Chairman Mao asked Li Ching-ch’üan: ‘How’s Liao Chih-kao[4] getting on?’

Li replied: ‘In the beginning he wasn’t very clear, but in the latter part of the meeting he was somewhat better.’

The Chairman said: ‘What’s all this about being consistently correct? You yourself did a bunk. You were frightened out of your wits and rushed off to stay in the military district. When you get back you must pull yourself together and work properly. It’s bad to paste up big-character posters about Liu and Teng in the streets. Mustn’t we allow people to make mistakes, allow people to make revolution, allow them to change? Let the Red Guards read The True Story of Ah Q.’[5]

The Chairman said: ‘The meeting this time is somewhat better. At the last meeting it was all indoctrination and no progress. Moreover we had no experience. Now we have had two months’ more experience. Altogether we have had less than five months’ experience. The democratic revolution was carried on for twenty-eight years; we made many mistakes and many people died. The socialist revolution has been carried on for seventeen years, but the cultural revolution has only been carried on for five months. It will take at least five years to get some experience. One big-character poster, the Red Guards, the great exchange of revolutionary experience, and nobody  —  not even I  —  expected that all the provinces and cities would be thrown into confusion. The students also made some mistakes, but the mistakes were mainly made by us big shots.’

The Chairman asked Li Hsien-nien: ‘How did your meeting go today?’
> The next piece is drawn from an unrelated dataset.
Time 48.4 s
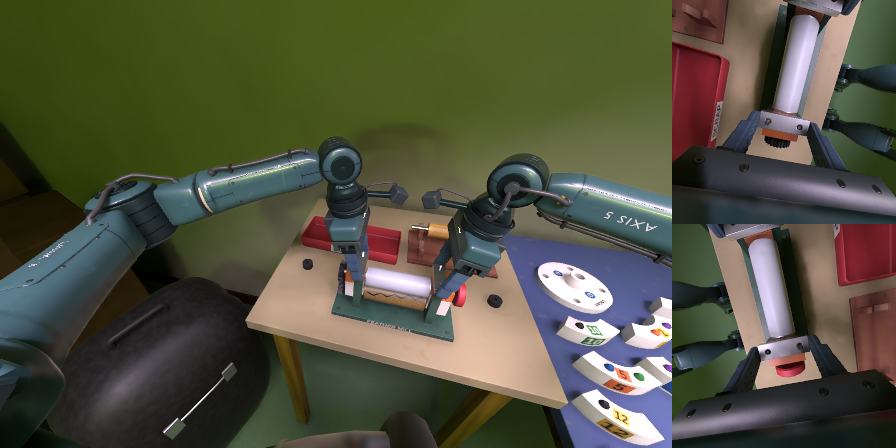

Li replied: ‘The Institute of Finance and Economics held an accusation meeting, and I wanted to make a self-examination, but they wouldn’t let me speak.’

The Chairman said: ‘You should go there again tomorrow and make your examination, otherwise people will say you have done a bunk.’

Li said: ‘Tomorrow I have to go abroad.’

The Chairman said: ‘You should also tell them that in the past it used to be San-niang who taught her son.[6] Nowadays it’s the son who teaches San-niang. I think you are a bit lacking in spirit.

‘If they don’t want to listen to your self-examination, you must still go ahead and make one. If they accuse you, you should admit your mistakes. The trouble was stirred up by the Centre, the responsibility rests with the Centre, but the regions also have some responsibility. What I’m responsible for is the division into first and second lines. Why did we make this division into first and second lines? The first reason is that my health is not very good; the second was the lesson of the Soviet Union. Malenkov was not mature enough, and before Stalin died he had not wielded power. Every time he proposed a toast, he fawned and flattered. I wanted to establish their prestige before I died; I never imagined that things might move in the opposite direction.’

Comrade T’ao Chu[7] said: ‘Supreme power (‘a ch’üan’) has slipped from your hands.’

The Chairman said: ‘This is because I deliberately relinquished it. Now, however, they have set up independent kingdoms; there are many things I have not been consulted about, such as the land problem, the Tientsin speeches, the cooperatives in Shansi, the rejection of investigation and study, the big fuss made of Wang Kuang-mei. All these things should really have been discussed at the Centre before decisions were taken. Teng Hsiao-p’ing never came to consult me: from 1959 to the present he has never consulted me over anything at all. In 1962 suddenly the four vice-premiers, Li Fu-ch’un, T’an Chen-lin, Li Hsien-nien and Po I-po[8] came to look me up in Nanking, and afterwards went to Tientsin. I immediately gave my approval, and the four went back again, but Teng Hsiao-p’ing never came. I was not satisfied with the Wuchang Conference; I could do nothing about the high targets. So I went to Peking to hold a conference, but although you had met for six days, you wouldn’t let me hold mine even for a single day. It’s not so bad that I am not allowed to complete my work, but I don’t like being treated as a dead ancestor.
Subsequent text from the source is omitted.